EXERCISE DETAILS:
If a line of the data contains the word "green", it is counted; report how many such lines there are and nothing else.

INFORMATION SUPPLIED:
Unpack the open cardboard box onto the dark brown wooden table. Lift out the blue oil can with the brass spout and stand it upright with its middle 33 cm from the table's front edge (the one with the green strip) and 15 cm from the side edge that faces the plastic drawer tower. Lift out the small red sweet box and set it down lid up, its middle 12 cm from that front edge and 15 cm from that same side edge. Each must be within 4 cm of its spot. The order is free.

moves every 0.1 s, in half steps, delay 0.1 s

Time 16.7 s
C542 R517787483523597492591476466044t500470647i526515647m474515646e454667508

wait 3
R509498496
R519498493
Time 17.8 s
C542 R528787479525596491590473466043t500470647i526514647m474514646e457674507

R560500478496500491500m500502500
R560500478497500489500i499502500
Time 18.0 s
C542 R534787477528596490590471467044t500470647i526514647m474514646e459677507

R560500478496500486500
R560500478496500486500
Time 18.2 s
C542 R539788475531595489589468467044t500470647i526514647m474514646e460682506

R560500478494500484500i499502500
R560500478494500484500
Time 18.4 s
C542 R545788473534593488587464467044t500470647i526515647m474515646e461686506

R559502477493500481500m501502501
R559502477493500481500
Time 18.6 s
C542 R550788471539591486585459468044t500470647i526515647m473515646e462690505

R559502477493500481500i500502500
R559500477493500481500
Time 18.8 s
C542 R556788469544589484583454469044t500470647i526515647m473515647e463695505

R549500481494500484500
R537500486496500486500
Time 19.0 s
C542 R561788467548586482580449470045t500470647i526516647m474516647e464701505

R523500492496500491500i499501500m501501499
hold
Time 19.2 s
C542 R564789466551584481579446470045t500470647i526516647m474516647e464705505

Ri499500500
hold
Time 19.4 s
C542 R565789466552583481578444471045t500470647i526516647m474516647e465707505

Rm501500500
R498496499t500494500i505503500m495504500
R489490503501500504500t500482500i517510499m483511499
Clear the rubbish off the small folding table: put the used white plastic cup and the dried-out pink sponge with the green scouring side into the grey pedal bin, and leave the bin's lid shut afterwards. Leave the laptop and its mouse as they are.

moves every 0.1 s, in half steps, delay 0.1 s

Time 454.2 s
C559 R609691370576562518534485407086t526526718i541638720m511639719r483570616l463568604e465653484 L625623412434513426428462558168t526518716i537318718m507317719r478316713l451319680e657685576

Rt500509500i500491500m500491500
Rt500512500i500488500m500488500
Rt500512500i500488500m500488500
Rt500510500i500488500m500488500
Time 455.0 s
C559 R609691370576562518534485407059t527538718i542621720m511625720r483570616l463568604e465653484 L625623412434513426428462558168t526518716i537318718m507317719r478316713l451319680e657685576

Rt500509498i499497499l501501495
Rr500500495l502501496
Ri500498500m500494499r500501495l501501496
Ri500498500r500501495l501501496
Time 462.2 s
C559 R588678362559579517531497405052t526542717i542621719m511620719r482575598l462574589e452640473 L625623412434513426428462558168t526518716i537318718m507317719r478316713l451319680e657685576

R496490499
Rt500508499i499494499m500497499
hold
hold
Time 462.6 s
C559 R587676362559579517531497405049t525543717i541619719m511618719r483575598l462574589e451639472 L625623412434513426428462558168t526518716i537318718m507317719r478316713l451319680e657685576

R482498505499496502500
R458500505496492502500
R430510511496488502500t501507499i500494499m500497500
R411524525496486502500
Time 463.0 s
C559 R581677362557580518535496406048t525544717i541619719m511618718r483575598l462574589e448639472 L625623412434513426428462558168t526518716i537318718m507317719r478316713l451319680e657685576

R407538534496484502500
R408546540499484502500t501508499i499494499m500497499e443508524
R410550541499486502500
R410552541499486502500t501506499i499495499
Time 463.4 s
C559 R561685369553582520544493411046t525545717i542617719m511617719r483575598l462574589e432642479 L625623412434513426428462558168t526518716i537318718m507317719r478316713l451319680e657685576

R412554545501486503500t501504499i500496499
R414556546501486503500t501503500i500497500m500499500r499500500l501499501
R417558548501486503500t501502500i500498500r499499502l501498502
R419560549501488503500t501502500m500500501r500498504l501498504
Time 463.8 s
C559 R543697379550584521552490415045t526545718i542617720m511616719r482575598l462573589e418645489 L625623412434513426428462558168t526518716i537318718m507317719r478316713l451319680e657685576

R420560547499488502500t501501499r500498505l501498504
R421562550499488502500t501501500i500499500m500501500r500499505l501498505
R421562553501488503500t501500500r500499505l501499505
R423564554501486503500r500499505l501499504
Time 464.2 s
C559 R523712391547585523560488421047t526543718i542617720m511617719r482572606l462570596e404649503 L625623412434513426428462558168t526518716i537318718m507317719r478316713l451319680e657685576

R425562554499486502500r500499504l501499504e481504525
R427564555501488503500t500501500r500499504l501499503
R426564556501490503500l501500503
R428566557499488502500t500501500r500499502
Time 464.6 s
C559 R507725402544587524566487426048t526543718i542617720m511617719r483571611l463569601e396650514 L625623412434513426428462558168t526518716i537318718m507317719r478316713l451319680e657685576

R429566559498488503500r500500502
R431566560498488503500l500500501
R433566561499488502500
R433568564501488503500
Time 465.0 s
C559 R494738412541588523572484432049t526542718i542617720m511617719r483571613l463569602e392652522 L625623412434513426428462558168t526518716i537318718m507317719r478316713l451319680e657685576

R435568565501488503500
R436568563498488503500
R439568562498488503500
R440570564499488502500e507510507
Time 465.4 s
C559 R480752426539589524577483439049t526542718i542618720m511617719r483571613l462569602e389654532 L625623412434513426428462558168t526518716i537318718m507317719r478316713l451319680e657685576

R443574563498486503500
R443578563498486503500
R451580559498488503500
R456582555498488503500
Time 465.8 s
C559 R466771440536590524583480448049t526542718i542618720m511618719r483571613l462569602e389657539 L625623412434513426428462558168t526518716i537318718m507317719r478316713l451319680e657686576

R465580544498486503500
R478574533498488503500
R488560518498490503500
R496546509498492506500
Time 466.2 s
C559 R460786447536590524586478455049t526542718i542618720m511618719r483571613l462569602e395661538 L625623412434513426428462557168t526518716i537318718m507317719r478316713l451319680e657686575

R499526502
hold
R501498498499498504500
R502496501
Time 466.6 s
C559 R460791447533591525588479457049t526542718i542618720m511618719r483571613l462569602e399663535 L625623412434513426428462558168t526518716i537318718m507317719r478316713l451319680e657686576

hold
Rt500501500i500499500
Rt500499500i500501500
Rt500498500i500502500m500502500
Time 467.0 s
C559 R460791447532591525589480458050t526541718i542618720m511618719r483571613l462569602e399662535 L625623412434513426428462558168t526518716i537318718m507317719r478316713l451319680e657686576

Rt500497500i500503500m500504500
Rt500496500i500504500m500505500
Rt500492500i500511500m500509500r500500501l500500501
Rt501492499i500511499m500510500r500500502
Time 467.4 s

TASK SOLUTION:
2